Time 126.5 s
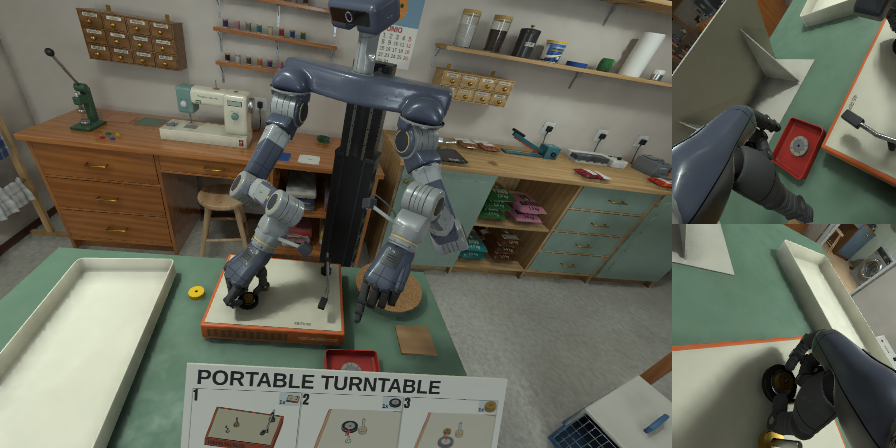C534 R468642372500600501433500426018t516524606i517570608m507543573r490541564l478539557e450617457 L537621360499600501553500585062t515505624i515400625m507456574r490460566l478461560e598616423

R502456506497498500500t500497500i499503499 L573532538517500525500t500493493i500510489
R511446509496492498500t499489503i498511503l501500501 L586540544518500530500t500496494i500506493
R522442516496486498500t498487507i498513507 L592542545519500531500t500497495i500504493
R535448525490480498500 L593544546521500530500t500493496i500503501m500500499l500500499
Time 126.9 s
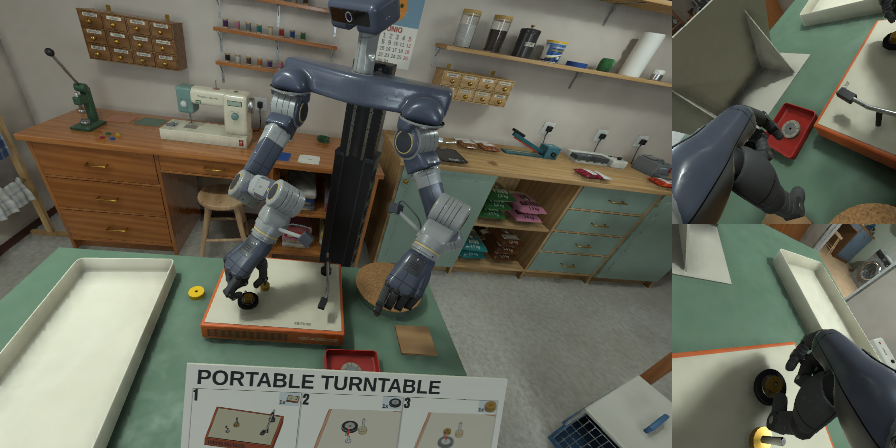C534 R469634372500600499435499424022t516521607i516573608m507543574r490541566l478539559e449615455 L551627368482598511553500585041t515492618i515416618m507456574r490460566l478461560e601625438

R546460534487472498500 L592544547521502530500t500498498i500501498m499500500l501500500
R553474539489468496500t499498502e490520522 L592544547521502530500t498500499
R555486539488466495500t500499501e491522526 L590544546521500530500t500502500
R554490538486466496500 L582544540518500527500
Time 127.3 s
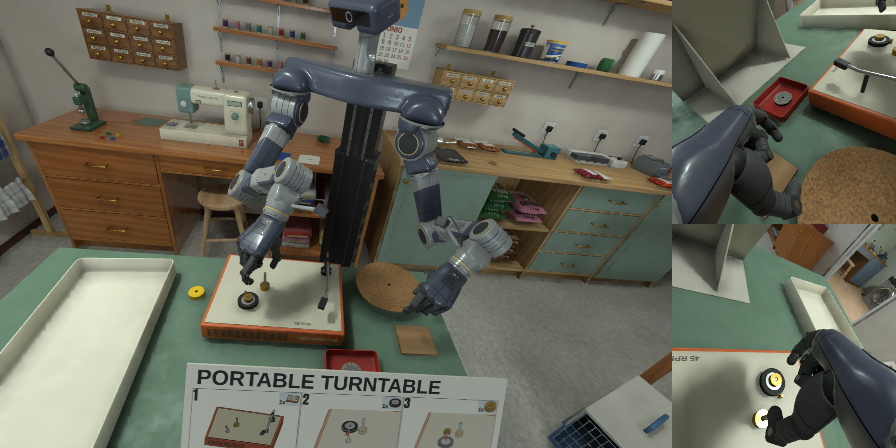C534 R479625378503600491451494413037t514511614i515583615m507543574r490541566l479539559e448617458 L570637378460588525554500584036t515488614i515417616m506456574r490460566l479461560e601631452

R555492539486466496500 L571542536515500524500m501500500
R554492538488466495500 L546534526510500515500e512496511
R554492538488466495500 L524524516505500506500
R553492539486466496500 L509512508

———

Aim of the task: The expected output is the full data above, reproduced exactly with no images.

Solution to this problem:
Time 126.5 s
C534 R468642372500600501433500426018t516524606i517570608m507543573r490541564l478539557e450617457 L537621360499600501553500585062t515505624i515400625m507456574r490460566l478461560e598616423

R502456506497498500500t500497500i499503499 L573532538517500525500t500493493i500510489
R511446509496492498500t499489503i498511503l501500501 L586540544518500530500t500496494i500506493
R522442516496486498500t498487507i498513507 L592542545519500531500t500497495i500504493
R535448525490480498500 L593544546521500530500t500493496i500503501m500500499l500500499
Time 126.9 s
C534 R469634372500600499435499424022t516521607i516573608m507543574r490541566l478539559e449615455 L551627368482598511553500585041t515492618i515416618m507456574r490460566l478461560e601625438

R546460534487472498500 L592544547521502530500t500498498i500501498m499500500l501500500
R553474539489468496500t499498502e490520522 L592544547521502530500t498500499
R555486539488466495500t500499501e491522526 L590544546521500530500t500502500
R554490538486466496500 L582544540518500527500
Time 127.3 s
C534 R479625378503600491451494413037t514511614i515583615m507543574r490541566l479539559e448617458 L570637378460588525554500584036t515488614i515417616m506456574r490460566l479461560e601631452

R555492539486466496500 L571542536515500524500m501500500
R554492538488466495500 L546534526510500515500e512496511
R554492538488466495500 L524524516505500506500
R553492539486466496500 L509512508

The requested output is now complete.